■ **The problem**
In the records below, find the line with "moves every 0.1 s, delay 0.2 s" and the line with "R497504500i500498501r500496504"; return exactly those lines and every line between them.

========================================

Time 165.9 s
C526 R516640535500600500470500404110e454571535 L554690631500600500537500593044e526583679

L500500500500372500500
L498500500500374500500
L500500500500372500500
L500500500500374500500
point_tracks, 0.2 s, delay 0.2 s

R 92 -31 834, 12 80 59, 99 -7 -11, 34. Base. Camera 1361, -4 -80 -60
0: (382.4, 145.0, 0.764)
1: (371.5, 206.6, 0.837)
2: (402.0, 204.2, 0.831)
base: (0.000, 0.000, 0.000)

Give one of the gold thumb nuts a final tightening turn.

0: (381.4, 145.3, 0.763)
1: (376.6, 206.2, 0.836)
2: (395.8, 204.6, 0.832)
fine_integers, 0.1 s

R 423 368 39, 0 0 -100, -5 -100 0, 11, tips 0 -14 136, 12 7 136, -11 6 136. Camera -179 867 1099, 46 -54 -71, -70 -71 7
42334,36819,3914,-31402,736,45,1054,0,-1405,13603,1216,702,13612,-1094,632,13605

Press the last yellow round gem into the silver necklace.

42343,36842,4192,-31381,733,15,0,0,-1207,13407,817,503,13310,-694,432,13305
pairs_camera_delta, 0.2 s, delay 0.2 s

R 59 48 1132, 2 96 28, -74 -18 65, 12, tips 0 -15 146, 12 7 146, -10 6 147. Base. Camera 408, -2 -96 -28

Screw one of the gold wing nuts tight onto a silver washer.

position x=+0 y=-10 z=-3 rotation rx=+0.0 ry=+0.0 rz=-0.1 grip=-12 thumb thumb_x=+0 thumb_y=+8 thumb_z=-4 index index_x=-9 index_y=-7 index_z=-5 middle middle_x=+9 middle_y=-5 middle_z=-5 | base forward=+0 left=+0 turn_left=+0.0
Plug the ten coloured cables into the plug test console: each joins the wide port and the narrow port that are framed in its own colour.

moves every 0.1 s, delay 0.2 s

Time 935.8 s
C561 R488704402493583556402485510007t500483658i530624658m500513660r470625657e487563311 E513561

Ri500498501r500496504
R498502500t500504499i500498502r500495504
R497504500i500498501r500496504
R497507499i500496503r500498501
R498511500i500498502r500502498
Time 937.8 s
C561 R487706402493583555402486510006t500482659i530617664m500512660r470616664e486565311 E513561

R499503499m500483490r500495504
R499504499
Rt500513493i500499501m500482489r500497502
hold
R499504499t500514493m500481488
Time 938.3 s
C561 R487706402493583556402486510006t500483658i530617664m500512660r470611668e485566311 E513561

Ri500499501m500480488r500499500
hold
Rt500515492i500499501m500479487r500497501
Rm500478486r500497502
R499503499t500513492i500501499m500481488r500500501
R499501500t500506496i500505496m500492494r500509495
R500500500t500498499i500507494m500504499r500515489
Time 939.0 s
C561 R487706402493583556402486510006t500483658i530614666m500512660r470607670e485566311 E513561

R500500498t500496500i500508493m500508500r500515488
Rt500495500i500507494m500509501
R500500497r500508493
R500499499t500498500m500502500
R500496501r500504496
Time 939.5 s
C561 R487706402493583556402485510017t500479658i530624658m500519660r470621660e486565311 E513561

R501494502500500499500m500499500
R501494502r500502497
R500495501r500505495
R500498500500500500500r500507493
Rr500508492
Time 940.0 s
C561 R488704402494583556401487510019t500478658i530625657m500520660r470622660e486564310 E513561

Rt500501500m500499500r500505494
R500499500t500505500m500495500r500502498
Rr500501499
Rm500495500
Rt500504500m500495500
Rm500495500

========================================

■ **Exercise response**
moves every 0.1 s, delay 0.2 s

Time 935.8 s
C561 R488704402493583556402485510007t500483658i530624658m500513660r470625657e487563311 E513561

Ri500498501r500496504
R498502500t500504499i500498502r500495504
R497504500i500498501r500496504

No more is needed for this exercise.